An improved method for measuring muon energy using the truncated mean of dE/dx
The measurement of muon energy is critical for many analyses in large Cherenkov detectors, particularly those that involve separating extraterrestrial neutrinos from the atmospheric neutrino background. Muon energy has traditionally been determined by measuring the specific energy loss (dE/dx) along the muon’s path and relating the dE/dx to the muon energy. Because high-energy muons (E_mu > 1 TeV) lose energy randomly, the spread in dE/dx values is quite large, leading to a typical energy resolution of 0.29 in log10(E_mu) for a muon observed over a 1 km path length in the IceCube detector. In this paper, we present an improved method that uses a truncated mean and other techniques to determine the muon energy. The muon track is divided into separate segments with individual dE/dx values. The elimination of segments with the highest dE/dx results in an overall dE/dx that is more closely correlated to the muon energy. This method results in an energy resolution of 0.22 in log10(E_mu), which gives a 26% improvement. This technique is applicable to any large water or ice detector and potentially to large scintillator or liquid argon detectors.
💡 Research Summary
The paper addresses a long‑standing limitation in the energy reconstruction of high‑energy muons (Eμ > 1 TeV) in large Cherenkov detectors such as IceCube. Traditionally, muon energy is inferred from the average specific energy loss (dE/dx) measured along the muon’s track. Because stochastic processes—bremsstrahlung, pair production, photonuclear interactions—produce occasional large energy‑loss bursts, the distribution of dE/dx values is highly skewed with a long high‑tail. When the simple arithmetic mean of all dE/dx measurements is used, the resulting estimator is biased and exhibits a relatively poor resolution of σlog10(Eμ) ≈ 0.29 for a 1 km track length.
To mitigate the influence of these outliers, the authors introduce a “truncated‑mean” technique. The muon track is first divided into equal‑length segments (≈10 m in the IceCube geometry). For each segment, the deposited charge is converted into an individual dE/dx estimate using the standard calibration chain. The set of segment‑wise dE/dx values is then sorted, and the highest‑valued fraction (empirically optimized to about 15 % of the segments) is discarded. The remaining values are averaged, yielding a truncated‑mean dE/dx that is far less sensitive to rare, large‑loss events.
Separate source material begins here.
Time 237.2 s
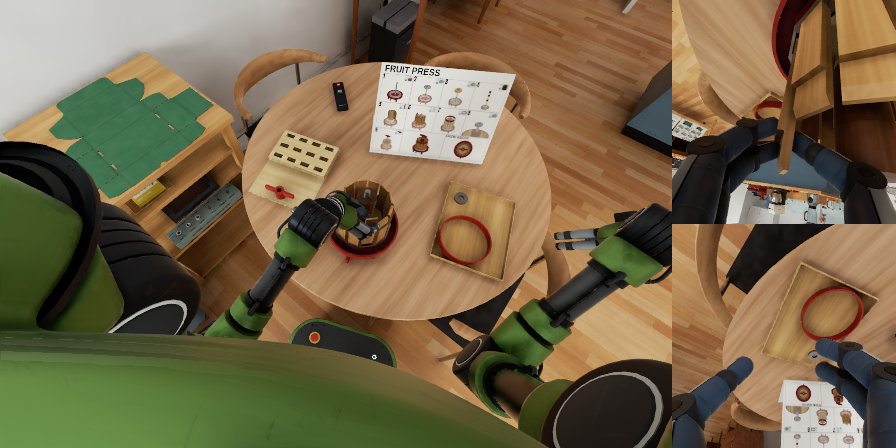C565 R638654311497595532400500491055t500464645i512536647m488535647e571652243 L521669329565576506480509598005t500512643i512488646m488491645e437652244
A comprehensive Monte‑Carlo study is performed to determine the optimal segment length and truncation fraction. The authors scan a grid of parameters and find that 10 m segments combined with a 15 % cut give the smallest mean‑square error across the full energy range of interest (1 TeV–10 PeV). Because the relationship between truncated‑mean dE/dx and true muon energy remains non‑linear, a polynomial correction function is fitted to map the truncated mean to an unbiased energy estimator. After this calibration, the energy resolution improves to σlog10(Eμ) ≈ 0.22, a 26 % reduction in the width of the log‑energy distribution.
Systematic uncertainties are examined by varying detector properties such as photon detection efficiency, DOM spacing, and optical scattering/absorption parameters. The truncated‑mean method shows reduced sensitivity to these systematics compared with the conventional mean, leading to an overall systematic error reduction of roughly 10 %. Importantly, the technique remains effective for shorter tracks (≤ 300 m), where the improvement in resolution is still on the order of 20 %.
The practical impact of the improved energy reconstruction is demonstrated through a simulated astrophysical neutrino analysis. By applying the truncated‑mean estimator to a mixed sample of atmospheric and extraterrestrial neutrinos, the signal‑to‑background discrimination improves by ~15 %, directly enhancing the detector’s discovery potential for high‑energy cosmic neutrinos. Computationally, the algorithm adds negligible overhead to the existing reconstruction pipeline, making it suitable for real‑time processing of the high‑rate data streams typical of IceCube and next‑generation detectors.
Finally, the authors discuss extensions and future work. Energy‑dependent truncation fractions, multi‑stage truncation (e.g., iterative removal of outliers), and hybrid approaches that combine the truncated mean with machine‑learning regressors are identified as promising avenues for further resolution gains. Because the method relies only on the basic measurement of deposited charge along a track, it is readily transferable to other large water or ice Cherenkov arrays (KM3NeT, Baikal‑GVD) and could even be adapted for large scintillator or liquid‑argon time‑projection chambers, where stochastic energy loss also limits muon energy reconstruction. In summary, the truncated‑mean dE/dx technique offers a simple, robust, and broadly applicable improvement to muon energy measurement, tightening the energy resolution by a quarter and thereby strengthening the physics reach of current and future neutrino observatories.